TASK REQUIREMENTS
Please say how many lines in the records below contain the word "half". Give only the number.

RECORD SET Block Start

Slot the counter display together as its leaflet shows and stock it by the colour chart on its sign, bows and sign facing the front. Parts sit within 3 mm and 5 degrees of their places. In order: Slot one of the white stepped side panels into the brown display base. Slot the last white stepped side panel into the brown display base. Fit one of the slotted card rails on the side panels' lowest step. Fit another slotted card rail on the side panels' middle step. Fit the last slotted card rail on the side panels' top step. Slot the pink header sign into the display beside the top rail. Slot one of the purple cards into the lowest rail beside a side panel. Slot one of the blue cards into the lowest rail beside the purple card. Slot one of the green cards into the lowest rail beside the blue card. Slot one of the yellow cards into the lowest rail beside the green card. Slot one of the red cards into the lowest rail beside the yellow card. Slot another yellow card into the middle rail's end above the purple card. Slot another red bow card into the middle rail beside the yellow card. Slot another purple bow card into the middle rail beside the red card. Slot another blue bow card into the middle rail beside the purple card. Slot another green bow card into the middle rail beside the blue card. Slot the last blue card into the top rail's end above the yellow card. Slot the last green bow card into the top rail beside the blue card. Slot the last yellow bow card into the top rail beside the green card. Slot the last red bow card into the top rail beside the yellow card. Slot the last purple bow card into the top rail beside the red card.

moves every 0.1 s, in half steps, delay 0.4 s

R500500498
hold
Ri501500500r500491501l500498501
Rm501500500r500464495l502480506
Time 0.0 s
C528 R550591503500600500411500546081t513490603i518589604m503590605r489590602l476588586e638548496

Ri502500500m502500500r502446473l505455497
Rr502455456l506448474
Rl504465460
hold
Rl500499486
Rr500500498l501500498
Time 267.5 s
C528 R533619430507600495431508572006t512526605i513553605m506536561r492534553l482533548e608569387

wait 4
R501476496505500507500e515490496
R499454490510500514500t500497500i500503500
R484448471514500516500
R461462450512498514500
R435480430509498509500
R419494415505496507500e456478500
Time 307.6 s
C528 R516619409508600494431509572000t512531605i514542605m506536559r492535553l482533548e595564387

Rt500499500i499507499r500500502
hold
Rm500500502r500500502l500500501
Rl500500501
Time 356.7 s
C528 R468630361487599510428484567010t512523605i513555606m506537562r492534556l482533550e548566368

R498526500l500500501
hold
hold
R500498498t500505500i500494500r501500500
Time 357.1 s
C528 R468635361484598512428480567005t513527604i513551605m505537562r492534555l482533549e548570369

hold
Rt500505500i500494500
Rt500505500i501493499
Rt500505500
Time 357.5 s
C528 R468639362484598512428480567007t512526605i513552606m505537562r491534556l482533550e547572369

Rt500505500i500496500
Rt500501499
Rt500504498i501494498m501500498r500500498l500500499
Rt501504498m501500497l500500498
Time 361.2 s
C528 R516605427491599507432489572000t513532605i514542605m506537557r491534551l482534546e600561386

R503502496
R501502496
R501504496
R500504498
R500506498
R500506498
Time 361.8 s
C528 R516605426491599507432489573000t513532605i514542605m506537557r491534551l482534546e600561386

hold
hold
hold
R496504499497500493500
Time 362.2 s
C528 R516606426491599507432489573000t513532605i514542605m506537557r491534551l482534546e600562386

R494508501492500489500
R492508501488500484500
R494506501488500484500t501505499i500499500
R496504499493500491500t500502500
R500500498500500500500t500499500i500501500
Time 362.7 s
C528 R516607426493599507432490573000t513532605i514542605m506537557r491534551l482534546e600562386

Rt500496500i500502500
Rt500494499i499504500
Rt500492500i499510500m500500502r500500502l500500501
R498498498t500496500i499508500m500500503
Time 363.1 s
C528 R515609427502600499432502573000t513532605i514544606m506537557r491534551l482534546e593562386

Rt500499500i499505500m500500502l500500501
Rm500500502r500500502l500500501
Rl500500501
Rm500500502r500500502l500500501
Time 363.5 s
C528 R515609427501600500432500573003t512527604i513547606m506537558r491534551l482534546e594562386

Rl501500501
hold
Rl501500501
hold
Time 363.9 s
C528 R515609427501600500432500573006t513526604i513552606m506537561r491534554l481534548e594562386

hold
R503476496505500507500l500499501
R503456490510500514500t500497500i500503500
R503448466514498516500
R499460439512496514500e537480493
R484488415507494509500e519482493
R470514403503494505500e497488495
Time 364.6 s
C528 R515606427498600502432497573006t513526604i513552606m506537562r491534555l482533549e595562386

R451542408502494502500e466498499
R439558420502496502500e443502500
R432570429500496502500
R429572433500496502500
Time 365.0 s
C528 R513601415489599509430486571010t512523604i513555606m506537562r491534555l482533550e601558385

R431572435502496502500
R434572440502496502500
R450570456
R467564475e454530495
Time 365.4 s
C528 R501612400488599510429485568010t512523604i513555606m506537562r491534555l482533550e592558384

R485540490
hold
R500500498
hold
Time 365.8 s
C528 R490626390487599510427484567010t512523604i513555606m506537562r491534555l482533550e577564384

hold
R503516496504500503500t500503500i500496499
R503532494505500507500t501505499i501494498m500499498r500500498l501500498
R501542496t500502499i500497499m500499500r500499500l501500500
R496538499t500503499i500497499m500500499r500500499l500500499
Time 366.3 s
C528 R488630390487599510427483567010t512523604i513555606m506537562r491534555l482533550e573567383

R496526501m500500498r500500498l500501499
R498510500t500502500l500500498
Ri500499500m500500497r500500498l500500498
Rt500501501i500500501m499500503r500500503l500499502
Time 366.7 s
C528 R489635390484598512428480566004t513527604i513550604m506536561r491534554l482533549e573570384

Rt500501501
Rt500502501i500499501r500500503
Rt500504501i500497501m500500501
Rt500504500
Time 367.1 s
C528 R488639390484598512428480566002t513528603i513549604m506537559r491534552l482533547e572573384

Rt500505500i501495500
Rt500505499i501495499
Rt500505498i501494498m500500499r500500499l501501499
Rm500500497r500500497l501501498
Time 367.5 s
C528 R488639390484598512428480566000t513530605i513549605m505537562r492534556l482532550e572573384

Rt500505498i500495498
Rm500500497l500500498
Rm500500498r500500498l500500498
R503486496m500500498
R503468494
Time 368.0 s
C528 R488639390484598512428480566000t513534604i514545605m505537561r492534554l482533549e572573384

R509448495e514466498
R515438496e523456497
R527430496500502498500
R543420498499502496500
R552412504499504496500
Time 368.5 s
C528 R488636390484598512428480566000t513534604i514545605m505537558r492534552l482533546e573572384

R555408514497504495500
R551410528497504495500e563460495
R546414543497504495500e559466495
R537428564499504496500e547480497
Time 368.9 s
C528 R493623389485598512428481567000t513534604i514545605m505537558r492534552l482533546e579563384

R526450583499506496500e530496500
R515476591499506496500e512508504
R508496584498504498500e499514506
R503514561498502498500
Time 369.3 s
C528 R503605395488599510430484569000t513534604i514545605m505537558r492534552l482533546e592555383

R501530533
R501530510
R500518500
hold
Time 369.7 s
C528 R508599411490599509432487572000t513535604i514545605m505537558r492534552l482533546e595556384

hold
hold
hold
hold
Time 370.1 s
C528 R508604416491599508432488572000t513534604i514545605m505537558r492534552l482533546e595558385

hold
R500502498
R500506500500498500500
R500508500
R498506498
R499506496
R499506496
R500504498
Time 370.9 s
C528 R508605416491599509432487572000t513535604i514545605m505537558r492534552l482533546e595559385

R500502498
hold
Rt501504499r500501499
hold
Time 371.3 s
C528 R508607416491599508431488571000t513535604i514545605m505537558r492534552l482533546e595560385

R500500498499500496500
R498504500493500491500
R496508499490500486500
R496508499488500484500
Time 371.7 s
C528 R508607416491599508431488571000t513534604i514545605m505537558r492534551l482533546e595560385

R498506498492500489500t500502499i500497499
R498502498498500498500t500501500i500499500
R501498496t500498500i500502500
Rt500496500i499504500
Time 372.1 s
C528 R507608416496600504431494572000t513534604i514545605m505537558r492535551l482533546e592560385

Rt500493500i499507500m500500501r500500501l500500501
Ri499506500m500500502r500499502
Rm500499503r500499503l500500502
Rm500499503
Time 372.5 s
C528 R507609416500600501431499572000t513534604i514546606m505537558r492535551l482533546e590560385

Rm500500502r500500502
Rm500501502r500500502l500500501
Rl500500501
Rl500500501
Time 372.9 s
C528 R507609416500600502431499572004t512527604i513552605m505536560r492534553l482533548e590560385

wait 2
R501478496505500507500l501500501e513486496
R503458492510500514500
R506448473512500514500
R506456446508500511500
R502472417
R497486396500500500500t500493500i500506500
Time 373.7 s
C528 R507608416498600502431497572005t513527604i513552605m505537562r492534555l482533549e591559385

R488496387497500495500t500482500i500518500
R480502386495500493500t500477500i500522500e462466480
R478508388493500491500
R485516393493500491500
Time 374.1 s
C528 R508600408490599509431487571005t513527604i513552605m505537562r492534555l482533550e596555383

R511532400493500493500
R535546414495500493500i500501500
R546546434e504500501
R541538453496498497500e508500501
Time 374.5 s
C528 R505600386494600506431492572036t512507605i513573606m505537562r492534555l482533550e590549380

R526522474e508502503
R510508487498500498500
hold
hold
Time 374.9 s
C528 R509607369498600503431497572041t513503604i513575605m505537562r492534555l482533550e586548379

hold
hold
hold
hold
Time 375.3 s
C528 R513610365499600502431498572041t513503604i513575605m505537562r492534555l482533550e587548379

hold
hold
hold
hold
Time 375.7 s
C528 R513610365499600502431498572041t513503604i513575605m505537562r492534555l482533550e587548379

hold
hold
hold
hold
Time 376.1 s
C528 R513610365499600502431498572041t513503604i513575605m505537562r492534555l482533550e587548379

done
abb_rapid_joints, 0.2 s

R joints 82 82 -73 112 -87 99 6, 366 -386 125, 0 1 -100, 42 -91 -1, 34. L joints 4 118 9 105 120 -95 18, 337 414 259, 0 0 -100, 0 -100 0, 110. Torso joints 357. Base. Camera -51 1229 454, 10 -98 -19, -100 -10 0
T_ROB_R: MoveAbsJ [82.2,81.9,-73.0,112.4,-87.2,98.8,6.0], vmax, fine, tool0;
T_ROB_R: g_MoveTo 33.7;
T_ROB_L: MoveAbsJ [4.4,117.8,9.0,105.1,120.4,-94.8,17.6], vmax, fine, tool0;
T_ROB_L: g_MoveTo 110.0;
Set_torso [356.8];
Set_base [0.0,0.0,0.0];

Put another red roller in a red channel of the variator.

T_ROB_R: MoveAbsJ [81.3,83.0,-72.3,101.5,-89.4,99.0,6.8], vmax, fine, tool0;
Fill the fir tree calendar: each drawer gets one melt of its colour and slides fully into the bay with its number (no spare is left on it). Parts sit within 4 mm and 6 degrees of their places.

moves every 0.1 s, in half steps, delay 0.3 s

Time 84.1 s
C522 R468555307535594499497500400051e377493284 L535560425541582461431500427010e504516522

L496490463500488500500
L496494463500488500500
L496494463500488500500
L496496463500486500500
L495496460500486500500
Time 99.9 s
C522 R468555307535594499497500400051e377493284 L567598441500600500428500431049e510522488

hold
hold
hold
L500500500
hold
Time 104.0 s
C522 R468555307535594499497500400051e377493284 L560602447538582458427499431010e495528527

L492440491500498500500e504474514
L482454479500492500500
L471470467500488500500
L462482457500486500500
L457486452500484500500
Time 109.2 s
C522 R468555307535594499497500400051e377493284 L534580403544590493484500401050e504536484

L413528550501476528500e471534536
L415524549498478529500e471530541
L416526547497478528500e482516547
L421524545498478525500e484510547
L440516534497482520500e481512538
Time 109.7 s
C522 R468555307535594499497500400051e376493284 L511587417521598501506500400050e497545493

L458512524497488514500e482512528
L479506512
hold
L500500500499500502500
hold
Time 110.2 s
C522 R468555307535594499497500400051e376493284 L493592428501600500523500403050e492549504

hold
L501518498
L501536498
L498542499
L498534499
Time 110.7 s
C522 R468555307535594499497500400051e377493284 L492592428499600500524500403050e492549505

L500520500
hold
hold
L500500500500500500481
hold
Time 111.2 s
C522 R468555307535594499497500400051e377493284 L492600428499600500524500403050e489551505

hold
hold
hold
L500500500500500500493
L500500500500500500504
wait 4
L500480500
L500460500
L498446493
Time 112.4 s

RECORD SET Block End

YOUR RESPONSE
2